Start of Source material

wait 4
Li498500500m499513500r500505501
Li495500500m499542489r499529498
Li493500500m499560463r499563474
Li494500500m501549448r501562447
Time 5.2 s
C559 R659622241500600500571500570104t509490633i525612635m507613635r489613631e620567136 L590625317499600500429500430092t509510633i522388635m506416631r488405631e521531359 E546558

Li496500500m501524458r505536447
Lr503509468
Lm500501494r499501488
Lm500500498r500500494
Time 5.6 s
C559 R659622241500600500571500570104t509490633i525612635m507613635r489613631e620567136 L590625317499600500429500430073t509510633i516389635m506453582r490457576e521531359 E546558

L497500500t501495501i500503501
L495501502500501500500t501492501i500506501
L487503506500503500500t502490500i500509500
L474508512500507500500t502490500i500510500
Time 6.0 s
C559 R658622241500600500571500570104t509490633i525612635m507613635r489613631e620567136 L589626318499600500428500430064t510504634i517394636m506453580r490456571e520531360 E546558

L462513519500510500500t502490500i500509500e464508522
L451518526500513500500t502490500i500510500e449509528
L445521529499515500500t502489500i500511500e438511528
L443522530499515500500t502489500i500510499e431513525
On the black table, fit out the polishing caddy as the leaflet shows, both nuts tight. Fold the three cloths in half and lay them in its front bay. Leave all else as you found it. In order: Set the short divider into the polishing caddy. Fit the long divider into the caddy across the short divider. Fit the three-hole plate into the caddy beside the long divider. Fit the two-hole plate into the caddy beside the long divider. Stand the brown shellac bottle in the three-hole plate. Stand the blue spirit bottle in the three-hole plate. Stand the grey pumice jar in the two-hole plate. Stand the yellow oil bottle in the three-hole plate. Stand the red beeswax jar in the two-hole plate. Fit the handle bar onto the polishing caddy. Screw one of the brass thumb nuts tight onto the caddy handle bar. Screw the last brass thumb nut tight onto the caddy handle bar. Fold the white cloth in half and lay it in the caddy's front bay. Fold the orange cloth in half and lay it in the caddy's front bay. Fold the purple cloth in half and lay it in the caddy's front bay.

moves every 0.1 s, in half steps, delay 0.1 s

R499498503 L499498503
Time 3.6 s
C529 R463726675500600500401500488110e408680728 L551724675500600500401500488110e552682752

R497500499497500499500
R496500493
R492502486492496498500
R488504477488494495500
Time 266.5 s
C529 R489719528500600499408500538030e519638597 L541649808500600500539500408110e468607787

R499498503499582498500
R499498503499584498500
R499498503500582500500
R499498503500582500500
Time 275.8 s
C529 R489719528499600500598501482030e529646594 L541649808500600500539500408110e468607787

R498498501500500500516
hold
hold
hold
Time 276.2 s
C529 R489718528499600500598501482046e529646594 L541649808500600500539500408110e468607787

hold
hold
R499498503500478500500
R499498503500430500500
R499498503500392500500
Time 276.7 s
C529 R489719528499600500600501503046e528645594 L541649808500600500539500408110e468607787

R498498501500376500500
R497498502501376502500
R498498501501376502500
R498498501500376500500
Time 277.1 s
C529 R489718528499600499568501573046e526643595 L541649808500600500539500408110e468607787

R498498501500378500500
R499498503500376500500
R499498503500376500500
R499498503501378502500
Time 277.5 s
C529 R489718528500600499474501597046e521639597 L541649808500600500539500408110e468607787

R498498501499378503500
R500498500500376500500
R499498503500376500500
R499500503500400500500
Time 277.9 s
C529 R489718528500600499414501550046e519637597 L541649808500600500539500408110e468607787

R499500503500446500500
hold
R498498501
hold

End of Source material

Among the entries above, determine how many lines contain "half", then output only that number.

2